This project demonstrates a pipeline for detecting country flags from aerial views using a YOLO pre-trained model. The model is trained in multiple stages using a combination of synthetic datasets generated through Python and Blender, and real-life flag images. The final model can effectively detect flags placed on the ground from a drone's perspective.
The pipeline for detecting country flags consists of the following stages:
-
Pre-training:
- A synthetic dataset is generated using Python scripts to simulate the flags in a variety of environments and lighting conditions.
- The YOLO pre-trained model is used to train on this synthetic dataset, providing an initial understanding of flag detection.
-
Intermediate Training:
- After the initial training, we leveraged transfer learning by retraining the model on the real dataset collected from RoboFlow. This step fine-tuned the model, enabling it to adapt to the variations present in real-world images.
-
Fine-tuning:
- A synthetic dataset is created using Blender, which simulates the flags from various angles and lighting conditions that may be encountered by drones in aerial footage.
- The model is fine-tuned on this dataset to enhance its performance for the specific task of detecting flags in aerial views.
-
Final Model:
- The final model is achieved after these stages of training and fine-tuning, resulting in a highly accurate detection system for country flags.
The synthetic dataset is generated using Blender to create realistic 3D environments where flags are placed on the ground.
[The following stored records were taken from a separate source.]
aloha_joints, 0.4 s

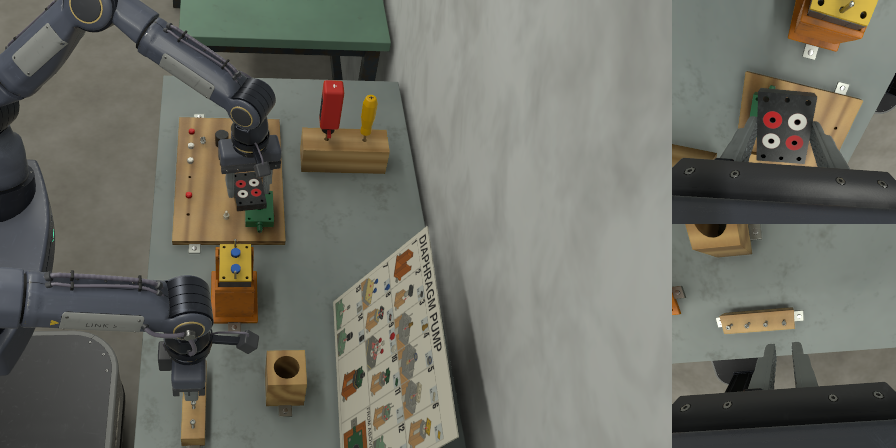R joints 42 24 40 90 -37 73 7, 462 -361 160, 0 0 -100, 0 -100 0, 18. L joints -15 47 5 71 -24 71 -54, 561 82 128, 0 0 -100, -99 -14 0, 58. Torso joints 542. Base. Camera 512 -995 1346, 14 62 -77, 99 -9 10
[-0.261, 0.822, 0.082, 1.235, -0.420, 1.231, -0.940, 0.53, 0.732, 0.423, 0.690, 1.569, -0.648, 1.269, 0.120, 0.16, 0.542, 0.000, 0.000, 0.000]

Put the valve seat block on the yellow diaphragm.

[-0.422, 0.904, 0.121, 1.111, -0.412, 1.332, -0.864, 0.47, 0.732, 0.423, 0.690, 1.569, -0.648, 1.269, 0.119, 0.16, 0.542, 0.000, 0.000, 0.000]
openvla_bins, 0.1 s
This dataset is crucial for training the model to detect flags in various conditions such as different lighting, angles, and backgrounds.
-
Automated Dataset Generation:
- Synthetic images of 196 different flags.
- Over 15,000 images generated with various augmentations.
-
Data Augmentation Techniques:
- Random Positioning: Flags are positioned randomly in the scene.
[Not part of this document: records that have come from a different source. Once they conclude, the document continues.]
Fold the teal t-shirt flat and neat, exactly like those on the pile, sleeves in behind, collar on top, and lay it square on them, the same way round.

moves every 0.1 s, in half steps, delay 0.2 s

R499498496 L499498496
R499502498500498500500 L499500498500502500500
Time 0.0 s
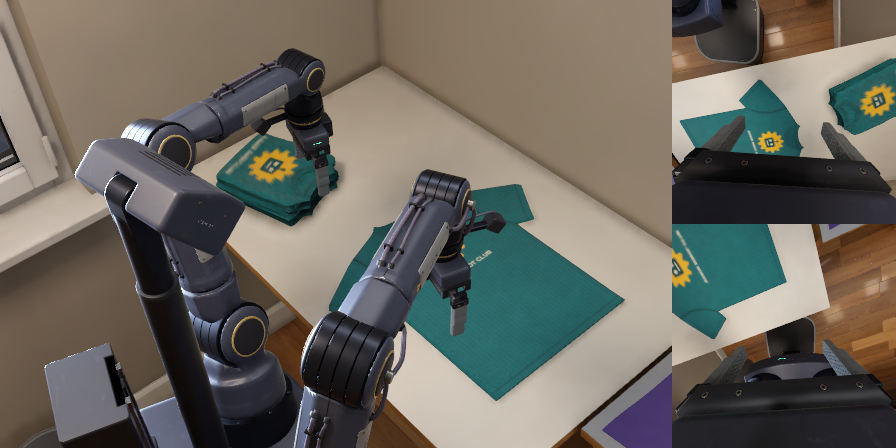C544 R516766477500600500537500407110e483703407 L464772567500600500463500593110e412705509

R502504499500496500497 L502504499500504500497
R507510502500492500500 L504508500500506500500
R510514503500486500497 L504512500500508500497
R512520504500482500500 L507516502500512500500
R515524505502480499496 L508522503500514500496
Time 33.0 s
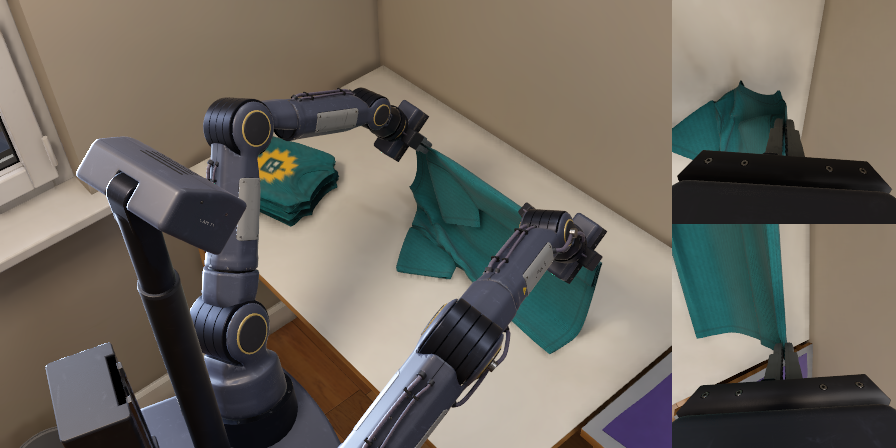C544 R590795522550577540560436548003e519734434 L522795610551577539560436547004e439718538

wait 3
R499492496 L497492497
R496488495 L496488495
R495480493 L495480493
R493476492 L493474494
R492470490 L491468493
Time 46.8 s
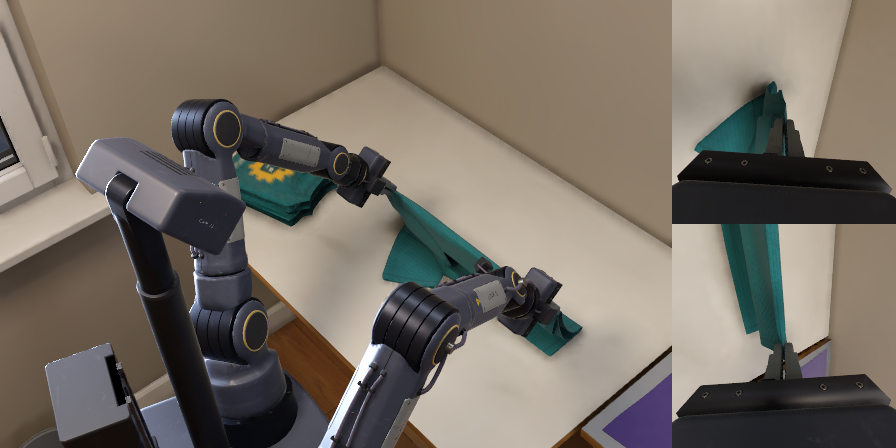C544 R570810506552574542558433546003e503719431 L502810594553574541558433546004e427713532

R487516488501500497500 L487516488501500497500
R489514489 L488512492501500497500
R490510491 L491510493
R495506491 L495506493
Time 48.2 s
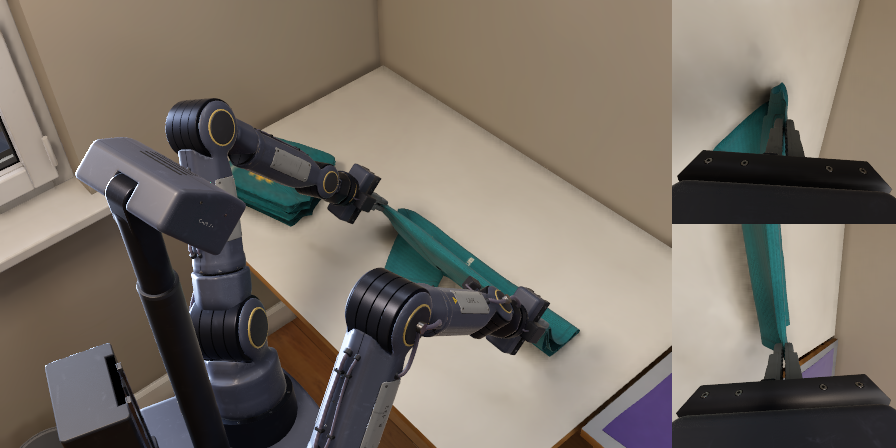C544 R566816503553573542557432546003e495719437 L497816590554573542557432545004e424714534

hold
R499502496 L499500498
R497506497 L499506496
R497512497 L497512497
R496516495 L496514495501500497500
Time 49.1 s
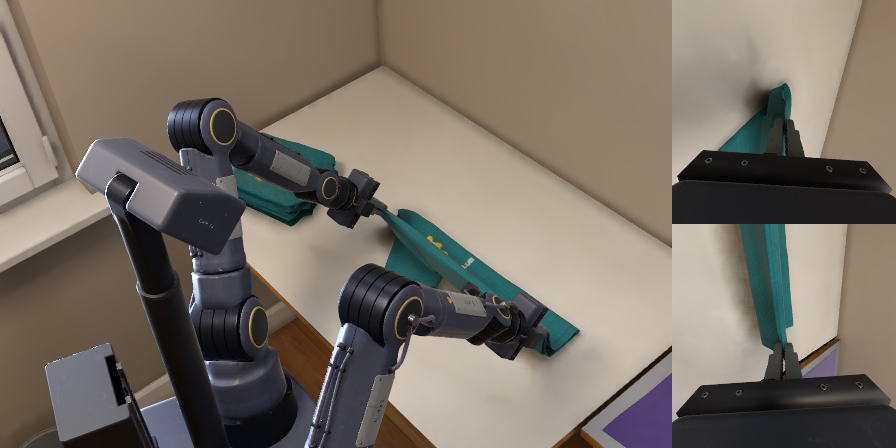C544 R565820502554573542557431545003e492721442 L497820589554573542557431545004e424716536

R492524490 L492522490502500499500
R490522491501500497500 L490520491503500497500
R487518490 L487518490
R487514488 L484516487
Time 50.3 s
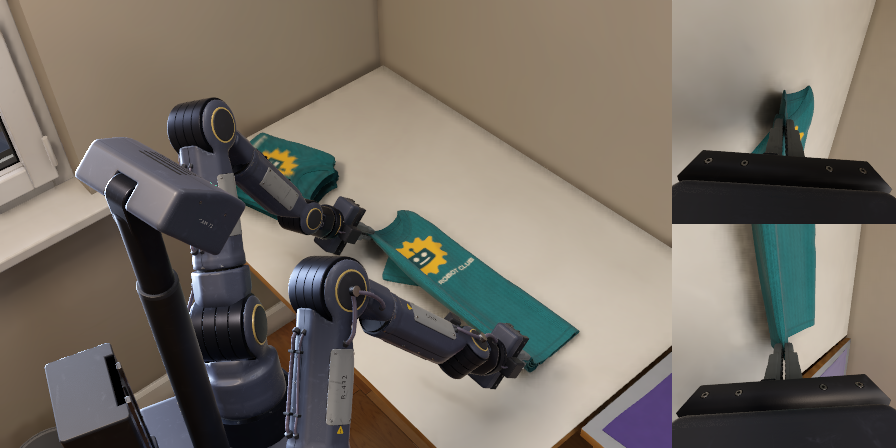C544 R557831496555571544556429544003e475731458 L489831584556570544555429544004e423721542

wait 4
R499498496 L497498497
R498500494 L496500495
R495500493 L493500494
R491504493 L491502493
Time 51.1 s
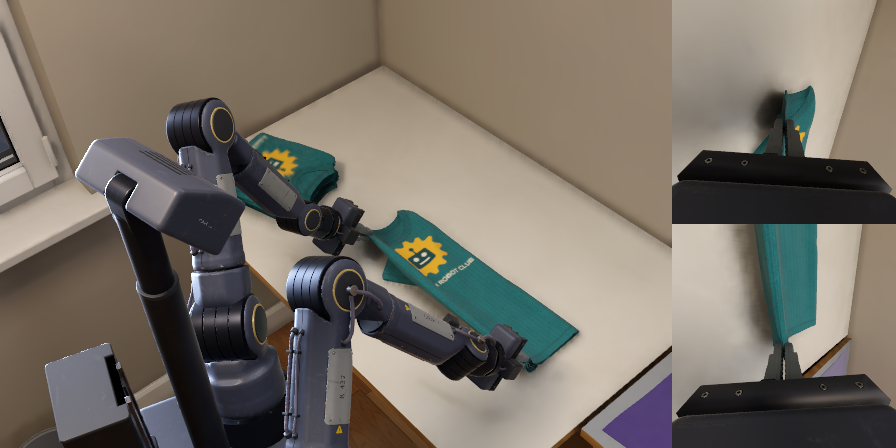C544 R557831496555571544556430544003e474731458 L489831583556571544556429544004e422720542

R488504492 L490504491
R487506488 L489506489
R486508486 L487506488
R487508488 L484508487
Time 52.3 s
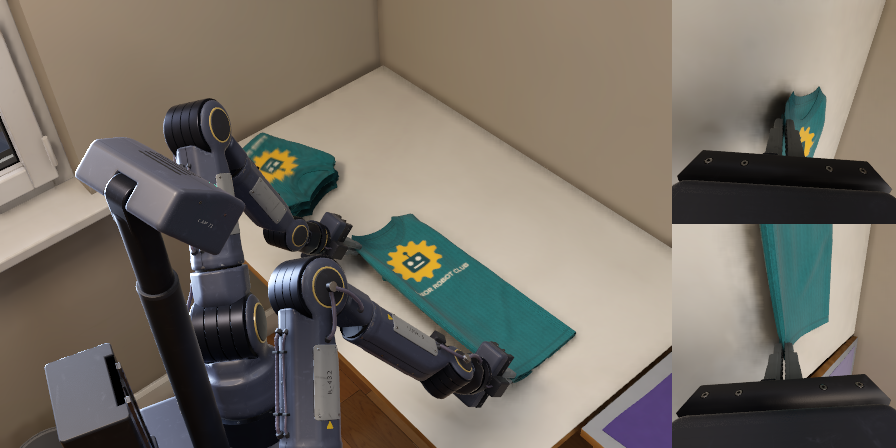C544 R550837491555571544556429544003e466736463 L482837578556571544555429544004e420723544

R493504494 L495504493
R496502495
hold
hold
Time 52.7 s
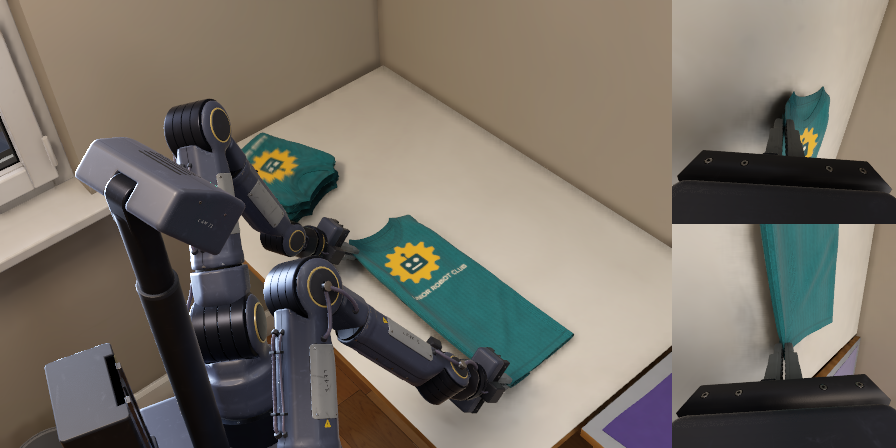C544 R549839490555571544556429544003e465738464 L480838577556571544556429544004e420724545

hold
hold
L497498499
- Random Rotation: Each flag is rotated at different angles to introduce variability.
- Random Camera Heights: Simulated different camera angles and heights for a more diverse dataset.
- Random Backgrounds: Varied and complex backgrounds to simulate real-world environments.
-
Auto-Annotation:
- Automated bounding box generation for object detection.
- Annotations are formatted for training models using YOLO.